Patronage like this reinforces shibboleths. The rewards for toeing the party line are much higher. Breaking with the tribe can disqualify you from future patronage and jobs.
The disease is hard to cure. Politicians from all major parties have trashed valuable conventions that restrained politicisation of appointments, grants and contracts, and imposed consequences when politicians behaved badly. But there’s no going back. To restore good governance, these conventions will need to be replaced by hard rules policed by genuinely independent and well-armed regulators. The insider world of political advisers needs to be opened up to more people with policy expertise from the public service and fewer people with political expertise from student politics. Limiting political donations and campaign spending, and tightening controls on lobbying would also help to weaken the cosy coterie of politics and its clients.
Unfortunately the patient is not very interested in being cured. The current arrangements suit the major political parties and the professional political class very well. Although the treatments for the disease are well known, and voters strongly support them, the list of excuses for inactivity just gets longer.
History suggests that major institutional changes mostly happen only when there is an ongoing public scandal. Damning auditor-general reports aren’t enough. Only the nightly theatre of cross-examination at a royal commission or an independent corruption commission leads to voters focusing on institutional change rather than their usual concerns of jobs, health and education.
So the most likely path to change is for independent and minor-party members of parliament to insist on institutional reforms when they hold the balance of power.

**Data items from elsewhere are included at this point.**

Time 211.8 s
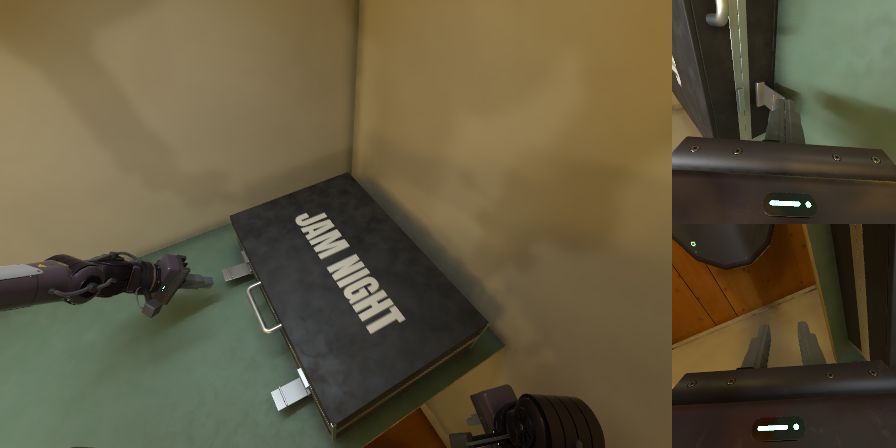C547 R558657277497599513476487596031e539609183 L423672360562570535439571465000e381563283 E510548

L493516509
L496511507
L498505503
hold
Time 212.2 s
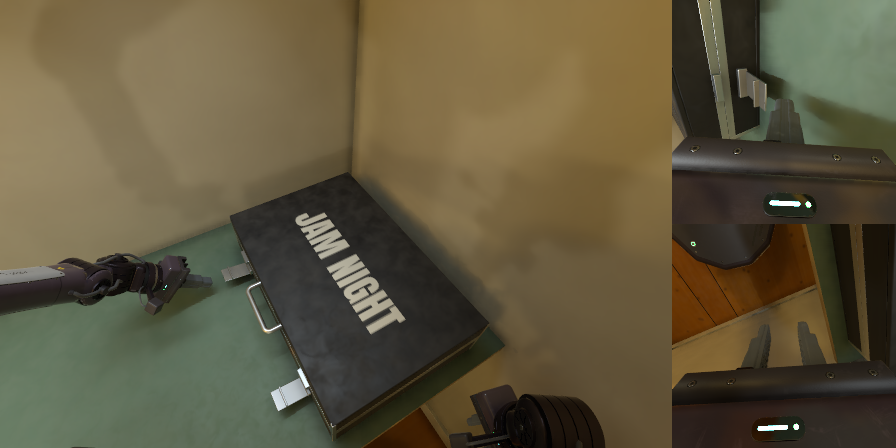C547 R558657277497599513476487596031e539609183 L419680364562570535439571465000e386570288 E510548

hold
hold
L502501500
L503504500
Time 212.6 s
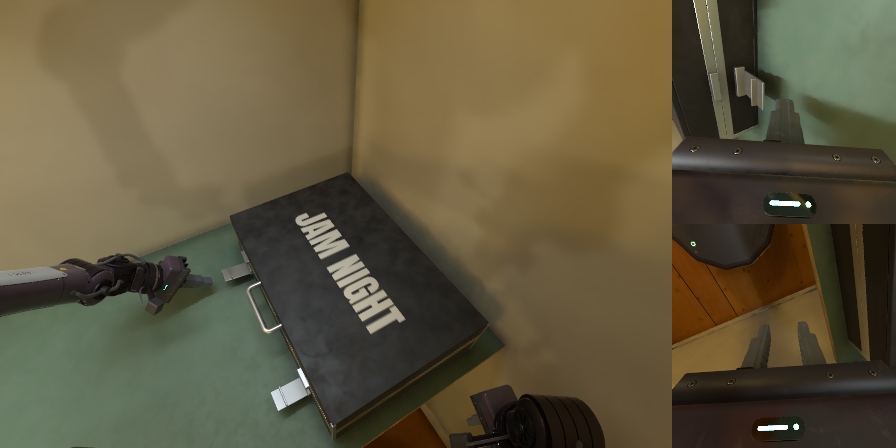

That’s how we got the Parliamentary Budget Office, the most significant institutional reform of the past fifteen years. And it’s an increasingly plausible scenario as the vote for minor parties and independents marches upwards, not least because voters are losing trust that the traditional parties are putting the public interest ahead of their own.
Shibboleths are a cancer eating away at good government. We need institutional change to weaken their tightening grip on our political class. Otherwise, many policy reforms that would benefit the country will continue to sit on the shelf.